The post on the back of the Gorilla stick.
Standard storage practice for the cam straps on the Lone Wolf sticks is to wrap them around the bottom stand off and then back up to the versa-button. This works well. I did this on the Gorilla sticks and it seemed to work well also. A stack of three Gorilla sticks was substantially taller than a stack of three Lone Wolf sticks although I didn’t measure the difference.
A stack of three Gorilla sticks was substantially taller than the same number of Lone Wolf sticks. Note the excess straps stowed along the bottom stand-offs on both sets.
We hung the sticks and functionally found no difference between the two. Both reached 12 feet without any stretching or contorting. The Gorilla’s ended up about 5-6 inches higher, but that was because I hung the bottom stick a little high and then Seth hung the top two sticks. I felt the Gorillas were a little more stable, but that could have been because Seth set them up with his weight and my little carcass wasn’t even a factor for them once set. One complaint I often hear about sticks with alternating steps is that the steps always end up on the wrong side. I’ve never had much trouble with this, but I am right handed and when using my standard four sticks I always start with the bottom step to the left. I think the important thing is finding a standard procedure and stick with it.
Three Lone Wolf climbing sticks mounted on an oak tree.
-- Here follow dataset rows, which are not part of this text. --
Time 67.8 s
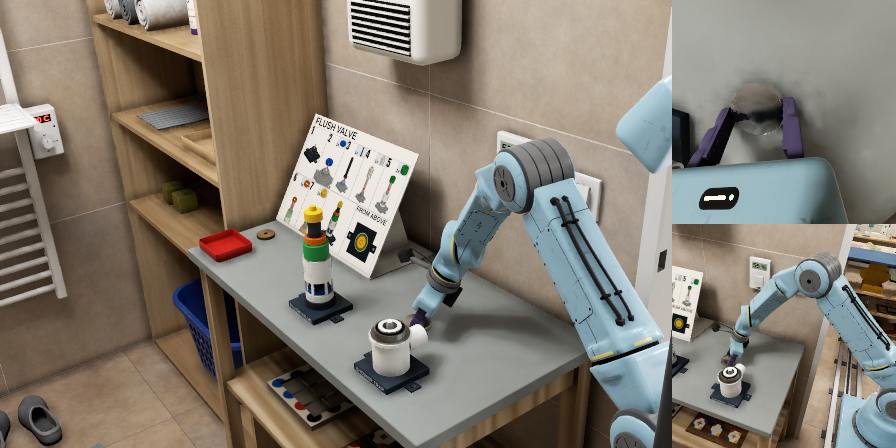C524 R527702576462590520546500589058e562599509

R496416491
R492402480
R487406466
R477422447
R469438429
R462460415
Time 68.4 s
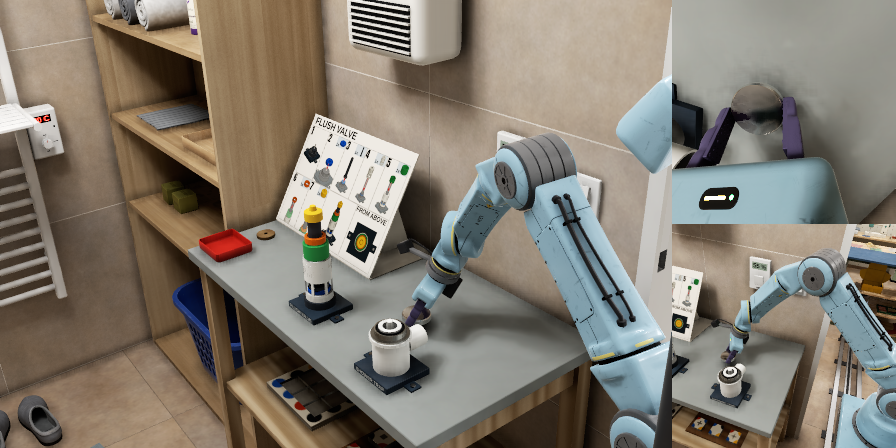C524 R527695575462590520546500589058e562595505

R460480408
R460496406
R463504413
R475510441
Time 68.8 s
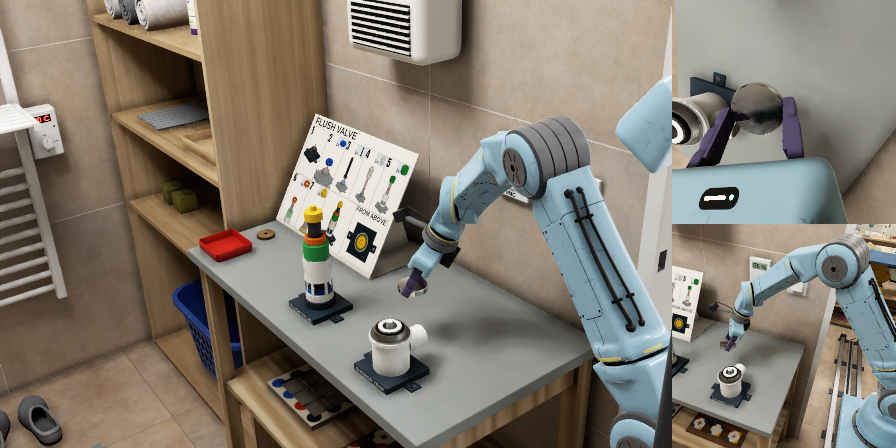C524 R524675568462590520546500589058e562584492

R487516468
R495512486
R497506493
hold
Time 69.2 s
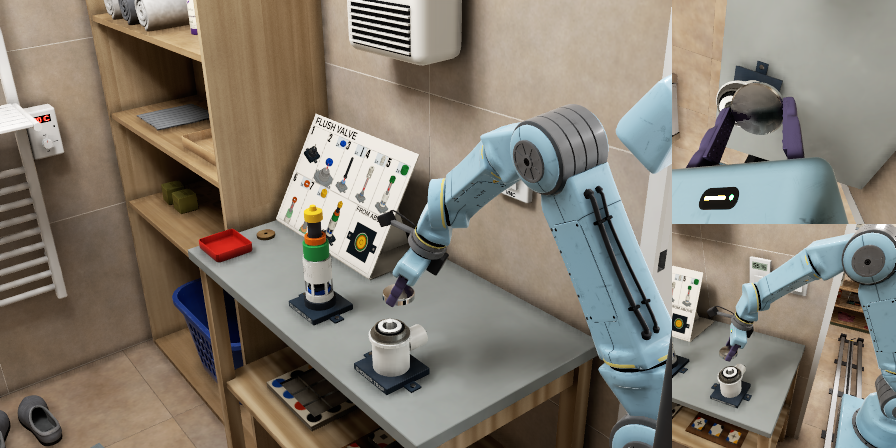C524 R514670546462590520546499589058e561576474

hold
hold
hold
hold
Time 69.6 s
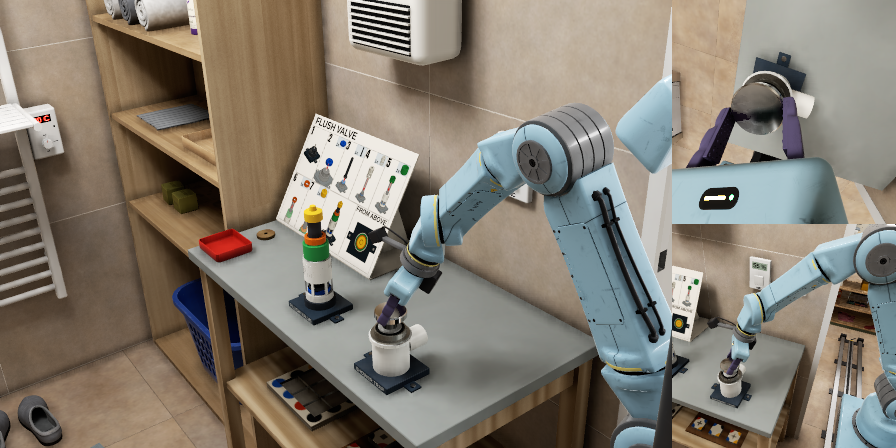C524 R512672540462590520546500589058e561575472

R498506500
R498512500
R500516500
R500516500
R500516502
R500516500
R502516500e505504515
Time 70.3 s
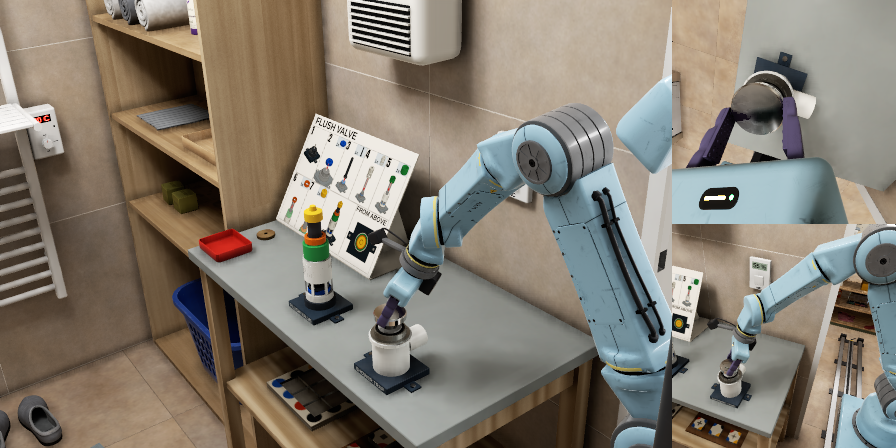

Three Gorilla Silver Back Predator climbing sticks mounted to the same oak tree.
Although a very serious Lone Wolf fan I was excited to see Gorilla come out with a competing product. I was disillusioned, though, when I saw the price. The way I looked at it was that for $10 more I could save three pounds and use the very proven Lone Wolf product. Also, the Lone Wolf Alpha and Alpha Assault stands are made with matching spots for packing their brand sticks which is quite nice. I’m not sure if Gorilla’s new HX series of stands has that feature. Had I found the Gorilla sticks for the price I found these for Seth or for the current advertised sale price of $89.99 at Cabela’s I might be using them now instead. I believe they are a quality, stable and safe alternative.
I know, I know, you are saying, “I want to see a comparison of the Lone Wolf sticks to the Muddy sticks.” I recently saw just such a comparison and I’ve asked the author to do a guest blog here on Mostly Archery. He was busy hunting at the time and we are attempting to get back together.